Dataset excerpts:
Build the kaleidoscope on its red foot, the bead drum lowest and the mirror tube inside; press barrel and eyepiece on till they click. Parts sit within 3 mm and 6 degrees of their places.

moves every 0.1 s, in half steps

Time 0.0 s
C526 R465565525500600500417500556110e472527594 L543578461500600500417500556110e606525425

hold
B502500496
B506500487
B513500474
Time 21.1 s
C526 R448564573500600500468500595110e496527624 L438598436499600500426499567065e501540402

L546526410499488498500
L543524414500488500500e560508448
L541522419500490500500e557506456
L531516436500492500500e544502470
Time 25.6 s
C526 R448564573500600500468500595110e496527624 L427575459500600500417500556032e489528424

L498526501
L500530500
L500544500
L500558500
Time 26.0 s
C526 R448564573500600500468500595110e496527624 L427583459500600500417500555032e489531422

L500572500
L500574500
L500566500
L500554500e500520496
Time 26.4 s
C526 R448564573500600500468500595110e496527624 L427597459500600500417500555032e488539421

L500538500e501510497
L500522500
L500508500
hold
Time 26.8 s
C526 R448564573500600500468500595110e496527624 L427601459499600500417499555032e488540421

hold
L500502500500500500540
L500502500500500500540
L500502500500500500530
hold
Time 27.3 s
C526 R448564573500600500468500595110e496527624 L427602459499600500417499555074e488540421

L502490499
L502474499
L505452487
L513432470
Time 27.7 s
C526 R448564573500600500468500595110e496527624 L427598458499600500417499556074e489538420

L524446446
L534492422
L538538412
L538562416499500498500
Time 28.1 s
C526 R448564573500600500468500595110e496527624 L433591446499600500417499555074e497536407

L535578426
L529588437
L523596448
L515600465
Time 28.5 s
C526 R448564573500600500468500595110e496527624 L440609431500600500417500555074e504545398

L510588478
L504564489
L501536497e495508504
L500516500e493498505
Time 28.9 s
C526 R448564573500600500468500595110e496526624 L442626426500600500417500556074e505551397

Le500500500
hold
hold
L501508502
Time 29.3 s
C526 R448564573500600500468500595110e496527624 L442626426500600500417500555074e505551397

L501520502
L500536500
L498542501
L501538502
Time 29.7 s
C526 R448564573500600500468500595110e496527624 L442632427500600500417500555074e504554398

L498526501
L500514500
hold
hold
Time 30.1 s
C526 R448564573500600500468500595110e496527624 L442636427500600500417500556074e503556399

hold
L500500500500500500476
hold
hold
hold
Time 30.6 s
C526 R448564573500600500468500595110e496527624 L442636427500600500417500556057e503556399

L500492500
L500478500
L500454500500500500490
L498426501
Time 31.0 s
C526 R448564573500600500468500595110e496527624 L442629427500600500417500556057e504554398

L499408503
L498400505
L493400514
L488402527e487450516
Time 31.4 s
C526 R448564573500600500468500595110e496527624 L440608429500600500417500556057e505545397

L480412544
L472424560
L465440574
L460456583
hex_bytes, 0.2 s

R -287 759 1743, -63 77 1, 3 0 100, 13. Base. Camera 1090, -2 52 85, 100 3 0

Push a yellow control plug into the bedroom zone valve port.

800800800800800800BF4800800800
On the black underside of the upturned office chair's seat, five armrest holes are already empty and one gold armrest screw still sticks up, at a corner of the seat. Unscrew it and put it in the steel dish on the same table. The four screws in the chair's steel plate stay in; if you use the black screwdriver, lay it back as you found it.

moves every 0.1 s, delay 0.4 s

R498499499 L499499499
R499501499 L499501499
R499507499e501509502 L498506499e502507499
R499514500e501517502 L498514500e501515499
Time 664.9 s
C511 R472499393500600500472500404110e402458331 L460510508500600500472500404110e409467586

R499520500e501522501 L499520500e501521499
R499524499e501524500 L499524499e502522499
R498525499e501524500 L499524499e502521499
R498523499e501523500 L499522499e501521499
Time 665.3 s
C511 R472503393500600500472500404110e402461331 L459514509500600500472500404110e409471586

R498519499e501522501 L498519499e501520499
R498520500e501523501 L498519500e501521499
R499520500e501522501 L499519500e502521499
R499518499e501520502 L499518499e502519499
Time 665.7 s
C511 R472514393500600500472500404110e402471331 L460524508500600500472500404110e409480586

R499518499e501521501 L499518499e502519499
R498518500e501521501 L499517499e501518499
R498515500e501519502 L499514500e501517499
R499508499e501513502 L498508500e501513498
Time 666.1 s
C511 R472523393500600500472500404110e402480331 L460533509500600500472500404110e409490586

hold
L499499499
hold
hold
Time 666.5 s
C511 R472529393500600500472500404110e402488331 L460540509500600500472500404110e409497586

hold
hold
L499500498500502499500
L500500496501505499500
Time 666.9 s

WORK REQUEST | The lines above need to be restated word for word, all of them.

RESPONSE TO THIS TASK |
Build the kaleidoscope on its red foot, the bead drum lowest and the mirror tube inside; press barrel and eyepiece on till they click. Parts sit within 3 mm and 6 degrees of their places.

moves every 0.1 s, in half steps

Time 0.0 s
C526 R465565525500600500417500556110e472527594 L543578461500600500417500556110e606525425

hold
B502500496
B506500487
B513500474
Time 21.1 s
C526 R448564573500600500468500595110e496527624 L438598436499600500426499567065e501540402

L546526410499488498500
L543524414500488500500e560508448
L541522419500490500500e557506456
L531516436500492500500e544502470
Time 25.6 s
C526 R448564573500600500468500595110e496527624 L427575459500600500417500556032e489528424

L498526501
L500530500
L500544500
L500558500
Time 26.0 s
C526 R448564573500600500468500595110e496527624 L427583459500600500417500555032e489531422

L500572500
L500574500
L500566500
L500554500e500520496
Time 26.4 s
C526 R448564573500600500468500595110e496527624 L427597459500600500417500555032e488539421

L500538500e501510497
L500522500
L500508500
hold
Time 26.8 s
C526 R448564573500600500468500595110e496527624 L427601459499600500417499555032e488540421

hold
L500502500500500500540
L500502500500500500540
L500502500500500500530
hold
Time 27.3 s
C526 R448564573500600500468500595110e496527624 L427602459499600500417499555074e488540421

L502490499
L502474499
L505452487
L513432470
Time 27.7 s
C526 R448564573500600500468500595110e496527624 L427598458499600500417499556074e489538420

L524446446
L534492422
L538538412
L538562416499500498500
Time 28.1 s
C526 R448564573500600500468500595110e496527624 L433591446499600500417499555074e497536407

L535578426
L529588437
L523596448
L515600465
Time 28.5 s
C526 R448564573500600500468500595110e496527624 L440609431500600500417500555074e504545398

L510588478
L504564489
L501536497e495508504
L500516500e493498505
Time 28.9 s
C526 R448564573500600500468500595110e496526624 L442626426500600500417500556074e505551397

Le500500500
hold
hold
L501508502
Time 29.3 s
C526 R448564573500600500468500595110e496527624 L442626426500600500417500555074e505551397

L501520502
L500536500
L498542501
L501538502
Time 29.7 s
C526 R448564573500600500468500595110e496527624 L442632427500600500417500555074e504554398

L498526501
L500514500
hold
hold
Time 30.1 s
C526 R448564573500600500468500595110e496527624 L442636427500600500417500556074e503556399

hold
L500500500500500500476
hold
hold
hold
Time 30.6 s
C526 R448564573500600500468500595110e496527624 L442636427500600500417500556057e503556399

L500492500
L500478500
L500454500500500500490
L498426501
Time 31.0 s
C526 R448564573500600500468500595110e496527624 L442629427500600500417500556057e504554398

L499408503
L498400505
L493400514
L488402527e487450516
Time 31.4 s
C526 R448564573500600500468500595110e496527624 L440608429500600500417500556057e505545397

L480412544
L472424560
L465440574
L460456583
hex_bytes, 0.2 s

R -287 759 1743, -63 77 1, 3 0 100, 13. Base. Camera 1090, -2 52 85, 100 3 0

Push a yellow control plug into the bedroom zone valve port.

800800800800800800BF4800800800
On the black underside of the upturned office chair's seat, five armrest holes are already empty and one gold armrest screw still sticks up, at a corner of the seat. Unscrew it and put it in the steel dish on the same table. The four screws in the chair's steel plate stay in; if you use the black screwdriver, lay it back as you found it.

moves every 0.1 s, delay 0.4 s

R498499499 L499499499
R499501499 L499501499
R499507499e501509502 L498506499e502507499
R499514500e501517502 L498514500e501515499
Time 664.9 s
C511 R472499393500600500472500404110e402458331 L460510508500600500472500404110e409467586

R499520500e501522501 L499520500e501521499
R499524499e501524500 L499524499e502522499
R498525499e501524500 L499524499e502521499
R498523499e501523500 L499522499e501521499
Time 665.3 s
C511 R472503393500600500472500404110e402461331 L459514509500600500472500404110e409471586

R498519499e501522501 L498519499e501520499
R498520500e501523501 L498519500e501521499
R499520500e501522501 L499519500e502521499
R499518499e501520502 L499518499e502519499
Time 665.7 s
C511 R472514393500600500472500404110e402471331 L460524508500600500472500404110e409480586

R499518499e501521501 L499518499e502519499
R498518500e501521501 L499517499e501518499
R498515500e501519502 L499514500e501517499
R499508499e501513502 L498508500e501513498
Time 666.1 s
C511 R472523393500600500472500404110e402480331 L460533509500600500472500404110e409490586

hold
L499499499
hold
hold
Time 666.5 s
C511 R472529393500600500472500404110e402488331 L460540509500600500472500404110e409497586

hold
hold
L499500498500502499500
L500500496501505499500
Time 666.9 s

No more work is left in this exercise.